# MATLAB Tutorial

MATLAB (for "Matrix Laboratory") is a language and interactive environment for numeric computation, algorithm creation, etc. This program is incredibly powerful and versatile and can perform a wide variety of operations, but for now we will only focus on the basics necessary for this module.

If you do not have access to a computer with Matlab, we will try to give you an idea of the results of the Matlab experiments. This way, you can still answer some of the questions following these activities.

## The Layout

Once you have opened MATLAB, you will see something like this:

(Of course, you may see something slightly different, depending on which version of MATLAB you are using)

The Command Window is where we will be doing most of our work.

## Getting Help and Quitting Matlab

Some helpful commands to know right away are the `help` and `exit` commands.

The `help` command (as you may have guessed) brings up an online help menu.
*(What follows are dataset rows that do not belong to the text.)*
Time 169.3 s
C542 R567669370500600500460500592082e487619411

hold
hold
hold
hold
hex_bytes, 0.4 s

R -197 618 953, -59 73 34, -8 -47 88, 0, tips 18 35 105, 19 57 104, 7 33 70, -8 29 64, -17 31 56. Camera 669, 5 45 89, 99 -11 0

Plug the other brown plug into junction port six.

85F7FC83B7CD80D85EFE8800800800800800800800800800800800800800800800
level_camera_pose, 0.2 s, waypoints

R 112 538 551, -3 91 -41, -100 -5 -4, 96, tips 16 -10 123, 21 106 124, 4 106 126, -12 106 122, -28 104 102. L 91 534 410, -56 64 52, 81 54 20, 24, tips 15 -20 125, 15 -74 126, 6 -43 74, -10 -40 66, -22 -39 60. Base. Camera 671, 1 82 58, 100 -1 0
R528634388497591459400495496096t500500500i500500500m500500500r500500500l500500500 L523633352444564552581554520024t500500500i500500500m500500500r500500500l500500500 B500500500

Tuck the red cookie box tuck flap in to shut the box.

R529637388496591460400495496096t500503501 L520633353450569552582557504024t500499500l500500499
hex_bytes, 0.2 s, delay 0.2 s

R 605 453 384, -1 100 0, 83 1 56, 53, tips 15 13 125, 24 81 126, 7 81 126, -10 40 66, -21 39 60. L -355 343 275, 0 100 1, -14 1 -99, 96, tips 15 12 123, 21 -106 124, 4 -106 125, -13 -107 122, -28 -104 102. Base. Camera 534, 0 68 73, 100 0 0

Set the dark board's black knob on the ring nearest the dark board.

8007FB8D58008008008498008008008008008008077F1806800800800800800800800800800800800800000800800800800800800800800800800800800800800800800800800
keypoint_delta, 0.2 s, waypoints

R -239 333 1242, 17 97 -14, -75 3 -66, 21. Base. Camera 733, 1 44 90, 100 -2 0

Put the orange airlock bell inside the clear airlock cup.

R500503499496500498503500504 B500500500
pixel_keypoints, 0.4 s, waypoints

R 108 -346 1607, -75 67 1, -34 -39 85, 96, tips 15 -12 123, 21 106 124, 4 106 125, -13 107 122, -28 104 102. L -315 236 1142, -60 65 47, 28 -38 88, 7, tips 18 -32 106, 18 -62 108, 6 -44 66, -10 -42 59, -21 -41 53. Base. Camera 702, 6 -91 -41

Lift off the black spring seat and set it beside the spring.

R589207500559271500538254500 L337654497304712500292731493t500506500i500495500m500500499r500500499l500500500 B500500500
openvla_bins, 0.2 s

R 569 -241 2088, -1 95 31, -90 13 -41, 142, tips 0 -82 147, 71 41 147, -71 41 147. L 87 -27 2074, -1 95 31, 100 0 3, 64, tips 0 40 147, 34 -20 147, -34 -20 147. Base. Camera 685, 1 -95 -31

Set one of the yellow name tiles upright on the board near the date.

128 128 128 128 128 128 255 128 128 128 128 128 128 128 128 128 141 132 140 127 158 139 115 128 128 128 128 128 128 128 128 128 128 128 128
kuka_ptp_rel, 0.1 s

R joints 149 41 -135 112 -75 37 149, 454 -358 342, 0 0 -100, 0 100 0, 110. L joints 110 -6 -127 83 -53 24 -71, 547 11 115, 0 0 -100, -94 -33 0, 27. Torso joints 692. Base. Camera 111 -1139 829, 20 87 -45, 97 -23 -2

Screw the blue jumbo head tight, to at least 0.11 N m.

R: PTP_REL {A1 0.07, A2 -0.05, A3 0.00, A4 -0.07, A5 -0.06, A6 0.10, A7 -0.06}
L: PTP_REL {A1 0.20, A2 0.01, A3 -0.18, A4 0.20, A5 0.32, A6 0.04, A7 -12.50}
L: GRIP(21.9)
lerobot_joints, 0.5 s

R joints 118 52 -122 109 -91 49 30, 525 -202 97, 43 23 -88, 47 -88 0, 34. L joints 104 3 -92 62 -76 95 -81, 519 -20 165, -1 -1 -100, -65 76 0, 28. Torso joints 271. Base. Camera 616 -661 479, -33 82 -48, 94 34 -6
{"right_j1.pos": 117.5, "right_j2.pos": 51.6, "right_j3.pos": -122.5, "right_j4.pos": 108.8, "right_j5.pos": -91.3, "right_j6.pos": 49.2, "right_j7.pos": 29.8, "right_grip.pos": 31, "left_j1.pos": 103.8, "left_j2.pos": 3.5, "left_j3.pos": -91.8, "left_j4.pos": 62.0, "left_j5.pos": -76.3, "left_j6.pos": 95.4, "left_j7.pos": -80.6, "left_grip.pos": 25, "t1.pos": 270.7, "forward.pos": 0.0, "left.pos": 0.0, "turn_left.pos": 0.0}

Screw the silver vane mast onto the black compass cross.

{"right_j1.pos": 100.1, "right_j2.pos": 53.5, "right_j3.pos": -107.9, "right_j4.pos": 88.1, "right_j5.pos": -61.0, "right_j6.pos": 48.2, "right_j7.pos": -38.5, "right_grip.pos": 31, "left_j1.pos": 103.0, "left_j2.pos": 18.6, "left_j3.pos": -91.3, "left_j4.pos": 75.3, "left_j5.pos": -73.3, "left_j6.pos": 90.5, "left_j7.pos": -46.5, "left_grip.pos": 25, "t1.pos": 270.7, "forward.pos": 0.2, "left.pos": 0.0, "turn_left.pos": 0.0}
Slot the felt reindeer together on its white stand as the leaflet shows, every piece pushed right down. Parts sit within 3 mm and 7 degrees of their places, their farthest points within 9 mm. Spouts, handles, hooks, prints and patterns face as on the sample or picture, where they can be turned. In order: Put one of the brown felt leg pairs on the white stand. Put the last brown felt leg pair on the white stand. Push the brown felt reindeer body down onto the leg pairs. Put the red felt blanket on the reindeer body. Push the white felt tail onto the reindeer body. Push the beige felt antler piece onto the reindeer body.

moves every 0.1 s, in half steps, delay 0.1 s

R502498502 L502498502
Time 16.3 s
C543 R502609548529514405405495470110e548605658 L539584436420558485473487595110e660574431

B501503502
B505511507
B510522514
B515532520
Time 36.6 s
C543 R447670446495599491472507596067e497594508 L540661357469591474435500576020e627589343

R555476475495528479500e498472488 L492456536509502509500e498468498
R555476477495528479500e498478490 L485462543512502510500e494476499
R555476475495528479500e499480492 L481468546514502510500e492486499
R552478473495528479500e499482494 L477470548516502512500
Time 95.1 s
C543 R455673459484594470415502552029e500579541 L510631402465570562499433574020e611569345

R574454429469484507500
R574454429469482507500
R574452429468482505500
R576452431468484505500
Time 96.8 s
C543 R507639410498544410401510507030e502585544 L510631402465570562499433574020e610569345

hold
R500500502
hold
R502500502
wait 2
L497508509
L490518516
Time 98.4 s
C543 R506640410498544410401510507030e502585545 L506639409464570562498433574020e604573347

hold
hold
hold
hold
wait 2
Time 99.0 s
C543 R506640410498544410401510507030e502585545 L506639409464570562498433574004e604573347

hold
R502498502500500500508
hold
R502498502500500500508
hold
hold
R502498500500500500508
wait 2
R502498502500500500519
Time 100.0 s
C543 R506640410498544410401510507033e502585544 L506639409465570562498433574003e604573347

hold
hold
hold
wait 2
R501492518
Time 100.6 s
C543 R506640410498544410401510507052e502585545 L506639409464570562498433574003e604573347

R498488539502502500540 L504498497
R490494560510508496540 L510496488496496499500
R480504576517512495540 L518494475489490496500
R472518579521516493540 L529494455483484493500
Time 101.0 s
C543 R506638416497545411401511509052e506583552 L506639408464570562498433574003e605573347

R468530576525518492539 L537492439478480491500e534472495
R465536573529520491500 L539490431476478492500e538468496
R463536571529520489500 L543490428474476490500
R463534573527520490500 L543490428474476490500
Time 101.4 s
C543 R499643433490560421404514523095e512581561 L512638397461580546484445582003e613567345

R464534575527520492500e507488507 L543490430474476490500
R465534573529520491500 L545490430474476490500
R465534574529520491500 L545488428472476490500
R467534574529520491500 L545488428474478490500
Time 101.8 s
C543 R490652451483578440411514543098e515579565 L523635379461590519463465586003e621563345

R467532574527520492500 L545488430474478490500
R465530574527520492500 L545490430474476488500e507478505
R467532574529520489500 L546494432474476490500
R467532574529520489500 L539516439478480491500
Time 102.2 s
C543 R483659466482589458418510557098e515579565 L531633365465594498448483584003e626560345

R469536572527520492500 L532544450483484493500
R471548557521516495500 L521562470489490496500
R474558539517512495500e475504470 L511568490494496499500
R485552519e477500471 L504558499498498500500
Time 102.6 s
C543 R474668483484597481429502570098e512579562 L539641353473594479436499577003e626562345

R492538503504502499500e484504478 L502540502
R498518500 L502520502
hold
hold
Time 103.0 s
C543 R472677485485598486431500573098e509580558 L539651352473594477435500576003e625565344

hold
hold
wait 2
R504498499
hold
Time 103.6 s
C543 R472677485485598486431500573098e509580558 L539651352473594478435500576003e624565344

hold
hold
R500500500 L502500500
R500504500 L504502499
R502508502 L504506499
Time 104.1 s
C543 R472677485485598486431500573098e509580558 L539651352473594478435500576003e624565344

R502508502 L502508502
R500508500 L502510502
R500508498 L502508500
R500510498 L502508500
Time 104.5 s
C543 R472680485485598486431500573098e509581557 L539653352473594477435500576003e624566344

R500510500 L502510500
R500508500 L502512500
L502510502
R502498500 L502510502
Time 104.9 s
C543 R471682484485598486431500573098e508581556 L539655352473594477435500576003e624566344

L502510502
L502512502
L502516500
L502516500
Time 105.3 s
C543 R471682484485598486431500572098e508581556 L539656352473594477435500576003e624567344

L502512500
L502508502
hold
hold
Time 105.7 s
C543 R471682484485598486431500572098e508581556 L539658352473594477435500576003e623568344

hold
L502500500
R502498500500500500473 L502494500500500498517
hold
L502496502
You can also ask for help on a specific function by typing `help fn` (where `fn` is any matlab function).

The `exit` command can be used to exit a matlab session (you can also use the `quit` command for the same purpose).

## Building a Matrix in Matlab

Since MATLAB is a matrix laboratory, it makes sense that there are many types of matrices built into the program.

Type
`random(5)`
This should yield a 5x5 random matrix with entries between 0 and 1.

Other useful built-in matrices include:

• `eye(n)`
• `zeros(m,n)`
• `ones(m,n)`

Look up each of these with the `help` command and practice creating a few of them in the command window.

You can also build a matrix from scratch, if you like. Try it! Type:
`[1, 2, 3; 4, 5, 6; 7, 8, 9]`

(row entries can be separated by spaces or commas, whichever you prefer, and columns are separated by semi-colons).

## Variables

It's useful, a lot of times, to store a value in a variable. For example:
`a = 5`
tells MATLAB to assign a value of 5 to `a` (by convention, matrices are generally stored in upper-case variables `A, B ` etc.).

MATLAB also has many built-in variables, such as `pi` and `eps`. To get the value of each of these, simply type them into the command window and hit return, or use `help pi`, etc.

One important built-in variable is `ans`, which stores the last output value not assigned to a variable.

To check which variables have values assigned to them, use:
`who`
To clear a variable `a`, type:
`clear a`
(or type `clear all` to clear all variables).

## Functions

Simple arithmetic functions can be performed as follows (of course, numbers or variables can be used):

• addition: `4 + 5`
• subtraction: `4 - 5`
• multiplication: `4 * 5`
• division: `4 / 5`

Matrix arithmetic works in much the same way; addition and subtraction of matrices works just as you would expect. Try these just for practice:

• `A = [1 2 3; 4 5 6] + [1 2 3; 4 5 6]`
• `B = A - [1 2 3; 4 5 6]`

There are three types of matrix multiplication in MATLAB:

• scalar (or multiplying a matrix by a constant):
`C = 3 * ones(4)`
• matrix (yields the dot or inner product of two matrices):
`D = A * B'`
[the transpose of a matrix B is written `B'`]
• component wise (multiplies component by component...just the way we all thought matrix multiplication should be done):
`E = A.*B`

The component wise function also works for division and exponents. Try:
```A = 6*ones(3) B = 3*ones(3) C = A ./ B```
Also, compare:
`C ^ 2`
`C .^ 2`
MATLAB also recognizes component wise addition and subtraction, but, of course, it is superfluous to use them since addition and subtraction work component wise anyway.

## Selecting Rows and Columns of a Matrix

Create the following matrix:
`A = [1 2 3 4; 5 6 7 8; 9 10 11 12; 13 14 15 16]`

Then select all rows of the second column with the command:
`A(:,2)`

Select all rows of the third column with the command:
`A(3,:)`

You can also select multiple rows or columns at once:
```A(:,2:4) A(1:3,:) A(2:4,1:3```

## Other Tips

Recall your entries in the command window with the up arrow.

Suppress unnecessary output with a semi-colon:
both
`A = ones(4)`
and
`A = ones(4);`
are creating the same matrix A, you just don't get needless output with the second command.

This was a very quick and basic introduction. If, in the course of your work, you run across any problems that I haven't covered, try using the `help` function I told you about. If that doesn't answer your question, I'm sure one of your fellow students or professors would be happy to assist you.